COMUNISTAS VÃO A FESTA SEM ANFITRIÃO
No centenário da revolução, russos ignoram a data, comemorada apenas por estrangeiros
Ele não diz o nome de jeito nenhum. Apresenta-se como Pedro, o Grande. Ela também não, conta apenas que é a imperatriz Catarina Romanov. Fazem qualquer coisa por 300 rublos (pouco menos de R$ 20): colocam o turista na carruagem, tiram foto e até dançam valsa.
A imagem da monarquia perambulando diante do Palácio de Inverno, marco zero do levante bolchevique, é retrato fiel de como a Rússia ignora sua revolução, que completa 100 anos hoje. Na Praça do Palácio, ao redor da Coluna de Alexandre, funcionários passaram o dia desfazendo uma estrutura metálica. Os cartazes no chão são das celebrações de três dias atrás, a festa da unidade nacional. “Revolução? Não celebramos mais”, disse Pedro. “Tomara que a monarquia continue na moda. Assim eu não perco meu emprego.”
Hoje, a perspectiva é que a TV estatal repita o mesmo blecaute de notícias do centenário da Revolução de Fevereiro. Em pesquisa recente da Academia de Ciências da Rússia, um terço da população foi incapaz de dizer o que sentia a respeito da revolução.
Em algum ponto, a Rússia de hoje se perdeu da Rússia de 1917. Segundo o jornalista Mikhail Zygar, autor do livro The Empire Must Die, sobre o colapso da revolução, os temas ligados ao velho império não sensibilizam mais a população. “É a nossa Atlântida.”
Zygar conta que a decisão de ignorar o centenário foi tomada em uma reunião a portas fechadas no Kremlin entre o presidente Vladimir Putin e assessores. Com base em informações de fontes do governo, ele afirma que a ordem de Putin era que “apenas historiadores” deveriam debater o centenário, não a sociedade.

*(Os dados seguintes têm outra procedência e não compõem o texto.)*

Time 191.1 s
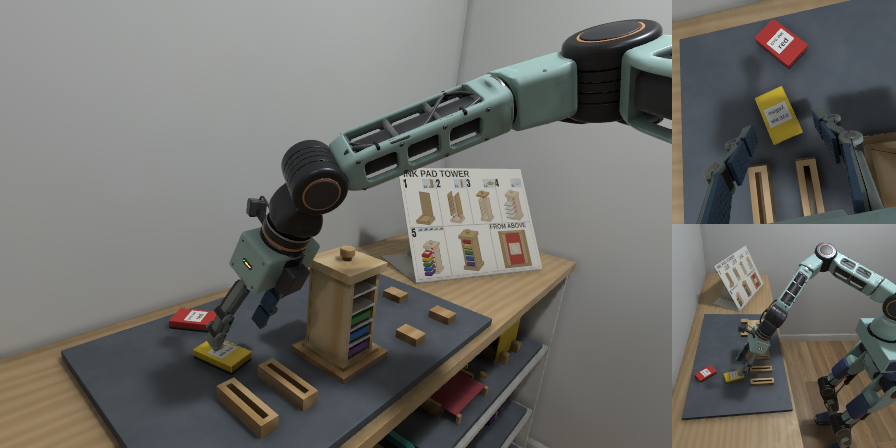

Desde então, o que se viu foi um roteiro bem ensaiado. Na semana passada, Dmitri Peskov, porta-voz da presidência, anunciou que o Kremlin não tinha planos de comemorar os 100 anos da Revolução Russa. “O que vamos celebrar?”, questionou.
Apesar da vontade do Kremlin de editar a história da Rússia, a data não será completamente ignorada graças a uma pequena, mas firme, romaria de fiéis de várias partes do mundo. O historiador britânico Eric Hobsbawm dizia que a Revolução Russa tinha um caráter ecumênico. De fato, ela deu vida a partidos comunistas na Ásia, inspirou insurreições na América Latina e foi o fio condutor dos movimentos anticolonialistas africanos.
Ontem, na Estação Finlândia, local da chegada de Lenin a São Petersburgo, em abril de 1917, dez amigos peruanos tiraram fotos diante da estátua do líder da revolução. Nos últimos dias, a reportagem do Estado encontrou vários grupos de brasileiros, a maioria surpresa com a falta de uma agenda oficial. Outros nem se importaram e deram um jeito de fazer a própria festa.
Sábado à noite, em um bar da zona norte de Moscou, se reuniu parte da alta-roda do carnaval carioca. O regente do grupo era Alfredo Jacinto Melo, o Alfredinho, o dono e a alma do Bip-Bip, um botequim de Copacabana. Aos 74 anos, ele fez um discurso emocionado que interrompeu a roda de samba improvisada. “Meu sonho desde menino era conhecer a Rússia. Eu queria agradecer, porque, se não fosse a Revolução Russa, nós no Brasil estaríamos falando alemão.” Foi aplaudido de pé por um punhado de brasileiros, para o espanto da plateia da casa.